La periodista y escritora Lucía Asué Mbomío durante una entrevista con Efeminista por la publicación de su novela 'Tierra de la Luz'. EFE/Laura de Grado
'Tierra de la Luz', la novela más atrevida de Mbomío
Pregunta (P): En Tierra de la Luz, da voz a una protagonista que ha dejado atrás su vida en Guinea para seguir sus sueños y acaba enfrentándose a la precariedad en los invernaderos de España. ¿Por qué decidió abordar el tema de las jornaleras?
Respuesta (R): He hablado del tema de las jornaleras en el libro porque desde las ciudades en demasiadas ocasiones nos olvidamos de lo que está sucediendo en las periferias o en las ciudades que no son Madrid o Barcelona. Y surge a raíz de que una chica afro almeriense, Helen Digala, que me escribió y me dijo "mira lo que está pasando aquí". Entonces yo decidí bajar en mis vacaciones y conocerlas. La conocí a ella, conocí a Negro Juan y conocí a Nora y a Margarita, que son dos mujeres que estaban en el campamento de Atochares y que me abrieron los ojos a las injusticias cotidianas que se dan en el entorno de invernaderos, a cuestiones cotidianas que incomodan tu vida y también al apoyo mutuo entre mujeres y las estrategias de supervivencia en un lugar tan difícil.

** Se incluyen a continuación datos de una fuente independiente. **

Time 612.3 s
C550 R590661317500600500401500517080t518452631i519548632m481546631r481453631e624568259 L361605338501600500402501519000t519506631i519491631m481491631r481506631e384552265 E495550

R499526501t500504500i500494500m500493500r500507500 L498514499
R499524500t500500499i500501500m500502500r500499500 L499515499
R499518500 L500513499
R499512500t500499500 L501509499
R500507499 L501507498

Me resultaba interesante hablar de cómo no hay una sola forma de migrar, no hay una única expectativa, ni sueño. Puedes llegar en avión, estar con tu familia en Torrejón de Ardoz para continuar tus estudios y cuando se te acaba el visado de estudios, tu vida cambia. Y esto te habla de cuánta gente está caminando sobre un acantilado desde el cual están viendo un fondo muy profundo. Basta con que el viento sople un poco más fuerte o les empujen un pelín para que caigan dramáticamente.
Y esto es lo que sucede en el caso de las personas migrantes, que dependen de un papel que puede provocar que sus vidas se transformen hasta el punto de que casi dejen de ser vida. O que la nostalgia no cese porque no pueden volver a sus países por vergüenza, porque no tienen dinero para regresar o porque son quienes están sosteniendo desde aquí a sus familias.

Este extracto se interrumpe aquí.